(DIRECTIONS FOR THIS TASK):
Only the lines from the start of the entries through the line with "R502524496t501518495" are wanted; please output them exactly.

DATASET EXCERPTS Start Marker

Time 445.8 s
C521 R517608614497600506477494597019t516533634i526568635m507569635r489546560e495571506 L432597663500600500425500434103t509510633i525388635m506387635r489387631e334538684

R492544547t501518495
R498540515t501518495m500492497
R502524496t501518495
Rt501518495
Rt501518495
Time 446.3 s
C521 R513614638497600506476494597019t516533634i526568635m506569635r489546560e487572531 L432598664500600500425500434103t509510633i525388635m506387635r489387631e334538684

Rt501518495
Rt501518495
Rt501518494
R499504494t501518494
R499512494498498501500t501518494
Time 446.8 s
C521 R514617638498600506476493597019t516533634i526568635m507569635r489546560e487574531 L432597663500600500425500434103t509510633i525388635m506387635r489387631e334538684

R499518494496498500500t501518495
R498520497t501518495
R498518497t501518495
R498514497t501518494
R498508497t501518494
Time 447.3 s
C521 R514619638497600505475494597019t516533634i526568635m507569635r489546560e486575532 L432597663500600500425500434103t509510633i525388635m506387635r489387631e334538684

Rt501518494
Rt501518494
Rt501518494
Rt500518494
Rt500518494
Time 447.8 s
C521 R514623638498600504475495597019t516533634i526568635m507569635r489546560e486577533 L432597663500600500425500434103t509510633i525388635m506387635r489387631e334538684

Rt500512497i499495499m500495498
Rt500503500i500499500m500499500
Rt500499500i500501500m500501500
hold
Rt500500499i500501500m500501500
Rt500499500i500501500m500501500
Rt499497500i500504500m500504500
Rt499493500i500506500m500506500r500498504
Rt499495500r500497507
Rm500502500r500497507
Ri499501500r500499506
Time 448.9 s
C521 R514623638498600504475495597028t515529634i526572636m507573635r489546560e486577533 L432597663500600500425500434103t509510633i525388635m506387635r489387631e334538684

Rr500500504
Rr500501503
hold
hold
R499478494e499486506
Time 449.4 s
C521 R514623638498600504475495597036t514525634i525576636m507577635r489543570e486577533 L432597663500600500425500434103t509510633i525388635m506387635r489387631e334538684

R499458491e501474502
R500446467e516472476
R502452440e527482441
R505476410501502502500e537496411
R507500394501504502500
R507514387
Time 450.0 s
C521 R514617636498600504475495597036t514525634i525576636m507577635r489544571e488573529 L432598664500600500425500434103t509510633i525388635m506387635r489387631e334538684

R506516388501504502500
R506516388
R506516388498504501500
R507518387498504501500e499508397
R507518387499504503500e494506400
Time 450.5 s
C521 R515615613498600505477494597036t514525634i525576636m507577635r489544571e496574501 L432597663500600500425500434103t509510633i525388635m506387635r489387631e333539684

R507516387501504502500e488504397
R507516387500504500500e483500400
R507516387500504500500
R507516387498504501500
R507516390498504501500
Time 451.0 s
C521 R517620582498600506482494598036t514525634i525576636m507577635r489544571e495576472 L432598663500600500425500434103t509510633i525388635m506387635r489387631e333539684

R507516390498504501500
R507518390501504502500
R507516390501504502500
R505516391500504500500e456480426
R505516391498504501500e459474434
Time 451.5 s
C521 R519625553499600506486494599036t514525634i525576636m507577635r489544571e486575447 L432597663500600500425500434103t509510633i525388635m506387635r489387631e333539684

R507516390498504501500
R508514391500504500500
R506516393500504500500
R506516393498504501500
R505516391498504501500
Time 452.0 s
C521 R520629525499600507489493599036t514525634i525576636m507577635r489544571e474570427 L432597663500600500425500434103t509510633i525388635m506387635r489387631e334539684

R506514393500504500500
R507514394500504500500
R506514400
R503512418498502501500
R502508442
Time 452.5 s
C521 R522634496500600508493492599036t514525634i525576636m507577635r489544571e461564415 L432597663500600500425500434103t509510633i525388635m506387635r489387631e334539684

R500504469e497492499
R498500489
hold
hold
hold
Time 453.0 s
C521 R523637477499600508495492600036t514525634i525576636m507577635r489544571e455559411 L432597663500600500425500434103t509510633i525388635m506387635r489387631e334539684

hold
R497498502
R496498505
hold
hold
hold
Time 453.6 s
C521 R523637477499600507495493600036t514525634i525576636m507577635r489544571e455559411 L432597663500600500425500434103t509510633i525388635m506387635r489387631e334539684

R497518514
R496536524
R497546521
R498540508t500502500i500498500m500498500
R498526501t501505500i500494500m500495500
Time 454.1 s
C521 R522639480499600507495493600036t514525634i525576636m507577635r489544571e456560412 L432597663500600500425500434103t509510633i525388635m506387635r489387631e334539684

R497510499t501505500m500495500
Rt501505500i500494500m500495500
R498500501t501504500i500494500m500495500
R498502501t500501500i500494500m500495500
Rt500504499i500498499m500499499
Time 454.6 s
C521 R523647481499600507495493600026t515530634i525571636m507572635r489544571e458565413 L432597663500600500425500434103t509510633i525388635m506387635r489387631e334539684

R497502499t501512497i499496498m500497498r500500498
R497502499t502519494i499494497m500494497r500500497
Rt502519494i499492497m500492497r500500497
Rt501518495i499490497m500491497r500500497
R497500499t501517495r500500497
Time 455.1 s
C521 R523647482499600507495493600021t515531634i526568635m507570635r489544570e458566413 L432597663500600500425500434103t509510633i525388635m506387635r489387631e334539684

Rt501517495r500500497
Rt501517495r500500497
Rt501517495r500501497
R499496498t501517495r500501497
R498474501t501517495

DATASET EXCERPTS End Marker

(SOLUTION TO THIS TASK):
Time 445.8 s
C521 R517608614497600506477494597019t516533634i526568635m507569635r489546560e495571506 L432597663500600500425500434103t509510633i525388635m506387635r489387631e334538684

R492544547t501518495
R498540515t501518495m500492497
R502524496t501518495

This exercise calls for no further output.